Commander of the North Sea Fleet
- In office December 2013 – July 2014
- Preceded by: Tian Zhong
- Succeeded by: Yuan Yubai

Personal details
- Born: 1956 (age 69–70) Wudi, Shandong, China
- Party: Chinese Communist Party
- Education: Dalian Naval Academy

Military service
- Allegiance: China
- Branch/service: People's Liberation Army Navy
- Years of service: ? − present
- Rank: Vice-Admiral

= Qiu Yanpeng =

Vice-admiral of the People's Liberation Army Navy of China

Qiu Yanpeng (邱延鹏; born 1956) is a vice-admiral (zhong jiang) of the People's Liberation Army Navy (PLAN) of China. He served as Chief of Staff of the PLA Navy from 2014 to 2018, and Commander of the North Sea Fleet from 2013 to 2014.

==Biography==
Qiu Yanpeng was born in 1956 in Wudi County, Shandong Province. He graduated from Dalian Naval Academy.

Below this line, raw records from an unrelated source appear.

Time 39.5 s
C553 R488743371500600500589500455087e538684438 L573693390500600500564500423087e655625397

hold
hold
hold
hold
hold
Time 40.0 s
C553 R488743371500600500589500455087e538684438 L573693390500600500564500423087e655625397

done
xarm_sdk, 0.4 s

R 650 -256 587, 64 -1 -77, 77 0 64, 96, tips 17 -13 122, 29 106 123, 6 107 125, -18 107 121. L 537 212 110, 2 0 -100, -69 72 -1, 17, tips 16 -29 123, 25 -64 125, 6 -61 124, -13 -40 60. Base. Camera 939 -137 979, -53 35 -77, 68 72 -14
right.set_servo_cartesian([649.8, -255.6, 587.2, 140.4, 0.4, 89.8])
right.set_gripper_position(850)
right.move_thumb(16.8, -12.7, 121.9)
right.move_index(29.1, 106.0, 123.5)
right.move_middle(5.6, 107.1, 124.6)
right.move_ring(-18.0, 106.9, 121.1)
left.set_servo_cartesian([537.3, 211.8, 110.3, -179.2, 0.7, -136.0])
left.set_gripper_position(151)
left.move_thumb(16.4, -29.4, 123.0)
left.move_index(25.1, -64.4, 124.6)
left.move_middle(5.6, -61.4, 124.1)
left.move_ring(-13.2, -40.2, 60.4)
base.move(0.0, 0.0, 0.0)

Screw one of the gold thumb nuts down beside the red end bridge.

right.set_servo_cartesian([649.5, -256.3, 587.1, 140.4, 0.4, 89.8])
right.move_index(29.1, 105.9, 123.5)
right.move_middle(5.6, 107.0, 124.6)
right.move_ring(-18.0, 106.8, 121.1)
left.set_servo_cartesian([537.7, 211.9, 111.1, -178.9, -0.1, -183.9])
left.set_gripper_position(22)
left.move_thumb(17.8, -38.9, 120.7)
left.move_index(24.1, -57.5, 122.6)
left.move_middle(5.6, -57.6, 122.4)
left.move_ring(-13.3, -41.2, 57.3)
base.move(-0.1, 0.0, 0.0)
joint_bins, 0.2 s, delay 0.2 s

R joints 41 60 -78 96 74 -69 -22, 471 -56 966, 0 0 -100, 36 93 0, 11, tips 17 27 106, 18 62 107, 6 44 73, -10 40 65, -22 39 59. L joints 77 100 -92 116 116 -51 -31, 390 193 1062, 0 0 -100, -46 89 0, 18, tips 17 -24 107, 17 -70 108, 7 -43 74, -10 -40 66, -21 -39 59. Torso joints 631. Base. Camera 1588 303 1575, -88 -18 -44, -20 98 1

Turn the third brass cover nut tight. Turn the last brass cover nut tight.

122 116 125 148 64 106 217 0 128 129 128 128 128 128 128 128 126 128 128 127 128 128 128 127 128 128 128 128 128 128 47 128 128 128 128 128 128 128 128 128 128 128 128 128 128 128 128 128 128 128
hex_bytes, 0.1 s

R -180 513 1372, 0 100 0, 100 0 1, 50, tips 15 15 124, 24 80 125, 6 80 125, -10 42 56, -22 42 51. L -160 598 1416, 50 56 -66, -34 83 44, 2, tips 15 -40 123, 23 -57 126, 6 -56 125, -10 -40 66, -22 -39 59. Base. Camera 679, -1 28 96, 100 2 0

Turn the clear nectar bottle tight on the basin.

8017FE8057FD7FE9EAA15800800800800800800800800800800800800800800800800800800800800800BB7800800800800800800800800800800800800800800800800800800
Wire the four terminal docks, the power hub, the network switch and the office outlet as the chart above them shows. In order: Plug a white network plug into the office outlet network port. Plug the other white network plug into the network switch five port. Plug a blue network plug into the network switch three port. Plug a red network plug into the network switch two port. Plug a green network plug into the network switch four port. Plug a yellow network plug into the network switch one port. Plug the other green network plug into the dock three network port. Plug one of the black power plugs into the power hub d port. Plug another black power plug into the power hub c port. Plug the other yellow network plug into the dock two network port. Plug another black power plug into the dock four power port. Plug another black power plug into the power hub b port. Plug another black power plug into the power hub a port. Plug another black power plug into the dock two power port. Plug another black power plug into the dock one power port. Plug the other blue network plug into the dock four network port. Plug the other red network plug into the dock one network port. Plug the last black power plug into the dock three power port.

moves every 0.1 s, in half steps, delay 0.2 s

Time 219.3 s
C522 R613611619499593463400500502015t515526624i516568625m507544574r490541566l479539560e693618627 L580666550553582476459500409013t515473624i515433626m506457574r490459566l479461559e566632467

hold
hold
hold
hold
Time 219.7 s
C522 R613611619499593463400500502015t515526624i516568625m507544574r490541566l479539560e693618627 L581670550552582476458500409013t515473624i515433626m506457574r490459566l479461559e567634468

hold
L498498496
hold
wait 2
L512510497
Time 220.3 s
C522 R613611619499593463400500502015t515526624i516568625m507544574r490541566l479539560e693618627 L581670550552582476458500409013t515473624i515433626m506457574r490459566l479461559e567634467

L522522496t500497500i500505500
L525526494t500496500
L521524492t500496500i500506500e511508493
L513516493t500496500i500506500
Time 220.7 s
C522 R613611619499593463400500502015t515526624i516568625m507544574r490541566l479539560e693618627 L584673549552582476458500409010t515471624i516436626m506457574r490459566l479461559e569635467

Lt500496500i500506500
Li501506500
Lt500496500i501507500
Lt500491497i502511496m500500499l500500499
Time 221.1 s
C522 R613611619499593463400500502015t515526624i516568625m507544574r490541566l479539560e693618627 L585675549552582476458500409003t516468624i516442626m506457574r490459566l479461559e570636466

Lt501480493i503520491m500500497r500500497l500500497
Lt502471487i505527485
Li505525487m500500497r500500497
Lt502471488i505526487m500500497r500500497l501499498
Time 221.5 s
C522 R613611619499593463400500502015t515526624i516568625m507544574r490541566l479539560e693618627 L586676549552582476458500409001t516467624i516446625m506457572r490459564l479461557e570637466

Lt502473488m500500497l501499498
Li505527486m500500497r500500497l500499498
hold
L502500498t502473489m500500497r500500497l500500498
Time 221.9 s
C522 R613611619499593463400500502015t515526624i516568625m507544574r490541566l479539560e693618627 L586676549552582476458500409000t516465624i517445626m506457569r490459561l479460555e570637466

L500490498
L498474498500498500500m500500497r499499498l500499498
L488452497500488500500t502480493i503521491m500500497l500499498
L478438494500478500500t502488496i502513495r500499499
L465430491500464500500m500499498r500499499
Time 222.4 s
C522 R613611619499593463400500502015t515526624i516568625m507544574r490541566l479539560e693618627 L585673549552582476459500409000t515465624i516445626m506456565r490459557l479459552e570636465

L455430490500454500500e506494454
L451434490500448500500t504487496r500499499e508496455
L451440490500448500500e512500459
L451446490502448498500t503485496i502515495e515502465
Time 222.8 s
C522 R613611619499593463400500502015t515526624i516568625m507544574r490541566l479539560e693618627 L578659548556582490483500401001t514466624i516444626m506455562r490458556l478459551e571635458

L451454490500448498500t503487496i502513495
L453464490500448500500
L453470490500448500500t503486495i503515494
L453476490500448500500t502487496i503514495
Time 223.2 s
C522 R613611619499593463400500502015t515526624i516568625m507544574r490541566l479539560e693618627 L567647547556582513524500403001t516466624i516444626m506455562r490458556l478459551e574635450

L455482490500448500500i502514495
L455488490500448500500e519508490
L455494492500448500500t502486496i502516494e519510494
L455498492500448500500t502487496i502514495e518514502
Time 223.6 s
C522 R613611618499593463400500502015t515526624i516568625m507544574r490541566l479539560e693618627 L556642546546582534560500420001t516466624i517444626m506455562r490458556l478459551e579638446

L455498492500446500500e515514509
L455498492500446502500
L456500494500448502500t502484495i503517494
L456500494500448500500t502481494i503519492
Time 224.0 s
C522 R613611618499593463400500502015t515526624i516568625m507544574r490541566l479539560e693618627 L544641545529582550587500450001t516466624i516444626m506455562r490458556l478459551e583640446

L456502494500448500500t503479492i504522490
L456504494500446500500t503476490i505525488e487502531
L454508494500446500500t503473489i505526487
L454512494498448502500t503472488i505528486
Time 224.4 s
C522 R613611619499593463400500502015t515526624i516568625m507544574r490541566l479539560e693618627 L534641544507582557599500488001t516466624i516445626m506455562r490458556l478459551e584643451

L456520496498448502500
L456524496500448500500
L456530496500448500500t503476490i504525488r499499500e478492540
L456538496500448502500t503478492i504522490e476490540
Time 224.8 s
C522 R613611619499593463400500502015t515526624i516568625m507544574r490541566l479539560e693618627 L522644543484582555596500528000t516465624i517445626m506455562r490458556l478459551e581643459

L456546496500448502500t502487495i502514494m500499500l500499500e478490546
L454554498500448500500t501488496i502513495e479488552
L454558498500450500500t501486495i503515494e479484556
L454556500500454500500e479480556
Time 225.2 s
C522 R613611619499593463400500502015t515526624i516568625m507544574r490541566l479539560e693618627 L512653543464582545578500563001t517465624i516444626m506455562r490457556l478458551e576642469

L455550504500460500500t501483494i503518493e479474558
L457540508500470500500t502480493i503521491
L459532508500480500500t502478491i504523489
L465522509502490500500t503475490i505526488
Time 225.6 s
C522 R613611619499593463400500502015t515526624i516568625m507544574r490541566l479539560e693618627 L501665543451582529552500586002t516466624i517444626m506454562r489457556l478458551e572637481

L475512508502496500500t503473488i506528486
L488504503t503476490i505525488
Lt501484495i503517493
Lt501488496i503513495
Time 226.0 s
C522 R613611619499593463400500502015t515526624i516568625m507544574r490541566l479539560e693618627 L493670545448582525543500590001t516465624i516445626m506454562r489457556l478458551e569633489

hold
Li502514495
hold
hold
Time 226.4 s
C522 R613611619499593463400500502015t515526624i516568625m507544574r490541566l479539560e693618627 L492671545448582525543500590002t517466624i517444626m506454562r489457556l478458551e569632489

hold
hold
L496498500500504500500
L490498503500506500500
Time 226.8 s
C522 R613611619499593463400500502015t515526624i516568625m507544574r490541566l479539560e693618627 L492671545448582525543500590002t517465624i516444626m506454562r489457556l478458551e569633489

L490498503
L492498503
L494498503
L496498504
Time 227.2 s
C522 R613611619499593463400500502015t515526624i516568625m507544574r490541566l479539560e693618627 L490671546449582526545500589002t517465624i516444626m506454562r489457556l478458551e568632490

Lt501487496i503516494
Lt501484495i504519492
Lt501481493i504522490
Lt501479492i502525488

Qiu was appointed deputy chief of staff of the East Sea Fleet in 2009, and attained the rank of rear admiral a year later. In December 2013, he succeeded Tian Zhong as commander of the North Sea Fleet as well as Deputy Commander of the Jinan Military Region. Less than a year later, Qiu was appointed Chief of Staff of the PLA Navy, succeeding Du Jingchen. Yuan Yubai replaced him as commander of the North Sea Fleet. In July 2015, Qiu was promoted to the rank of vice-admiral, together with Yuan Yubai.

Although Qiu began his career when the Chinese navy was still a small coastal force, he has accumulated extensive experience commanding blue-water operations and engaging with foreign militaries. In 2007, he commanded the Aman-07 naval exercise. It was the first time the Chinese navy joined an international naval exercise, and the first time for a Chinese officer to command foreign naval forces. In the same year, he also led a destroyer formation to Indonesia, on the Chinese navy's first visit to the country in more than a decade.

Qiu also led the PLAN's fourth Gulf of Aden anti-piracy task force in 2009 and 2010, sailing into the Persian Gulf for the first time in the history of the Chinese Navy. The ships paid a port visit to Abu Dhabi, and visited Manila, the Philippines on their way home. In 2011, Qiu commanded the Chinese Peace Ark hospital ship in the 105-day-long "Harmonious-Mission 2011". The ship sailed for more than 24,600 nautical miles, and provided medical care in several Caribbean countries including Cuba, Jamaica, Costa Rica, and Trinidad and Tobago.